Credit Repair

Your personal Mortgage Banker can help.

Analyzing your credit

If your less-than-perfect credit score is holding you back from applying for a mortgage, don’t let that keep you from contacting an Atlantic Bay Mortgage Banker. We can help you analyze a computerized report, available through the mortgage software used at Atlantic Bay, that will identify the areas of your credit history that need improvement. We can then suggest a plan of action to get you back on track as soon as possible, without enlisting the help of a credit repair service. It also helps to know what it is that mortgage company underwriters look for once you’ve submitted a mortgage application.

The Three Cs: Collateral, Capacity, and Credit

Underwriting is the process of providing an approval or denial of funding to potential home buyers, based on factors such as credit, employment, assets, etc., and matches approved risks with appropriate rates, terms and loan amounts.

When your loan is submitted Atlantic May Mortgage Group for underwriting, it goes directly into the hands of one of our local underwriters whose job is to determine your “credit-worthiness” or your ability to repay the loan. Here are a few of the items that are considered when underwriting your loan.

The Property

The property is the lender’s “collateral” for the loan. The value, marketability and

condition of the property are extremely important. The underwriter looks at the

appraisal for this information.

Your Income

The underwriter looks carefully at your ability to repay the loan. Your job stability

and gross income (in relation to your expenses) is critical in this regard. Most income must be verified as having been received for the most recent two years to be used for qualifying purposes.

Your Employment History

A stable history of employment in the same line of work is considered ideal. “Job-hopping” is not looked upon favorably because it may lead to unstable income.

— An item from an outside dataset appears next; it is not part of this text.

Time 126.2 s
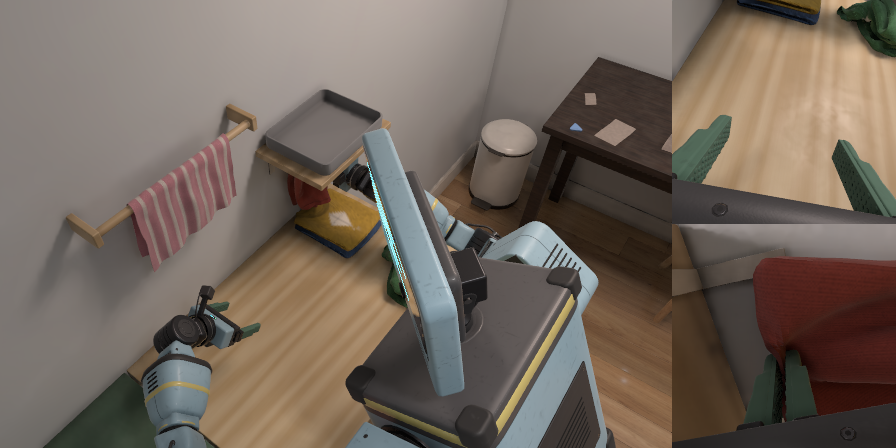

However, if you have switched jobs within the same line of work for advancement in that field, there should be no problem.

Your Assets

The money you have available for a down payment, closing costs, cash reserves (money left over after closing), and other liquid assets is your net worth. You must demonstrate your ability to save money and manage your financial affairs. We must verify the “source of funds” or where the money for the down payment and closing costs came from. Once you’ve applied, never move money around (pay off bills, get a gift, etc.) without first consulting with your mortgage consultant.

Your Credit History

Your credit score is a factor that will be considered by the lender when they look at your loan application. They want to know what your credit history is, and whether you have the ability to pay back the loan you are asking for. In short, good credit translates into lower rates for the home buyer and represents less risk to the lender. Credit scores can range between a low score of 350 and a high of 850. The higher the client’s score is, the less likely they are to default on their loan.

Your Debts

The amount of debt you have affects your ability to repay the loan. Excessive use of credit will not be looked upon favorably. These factors affect the final loan decision.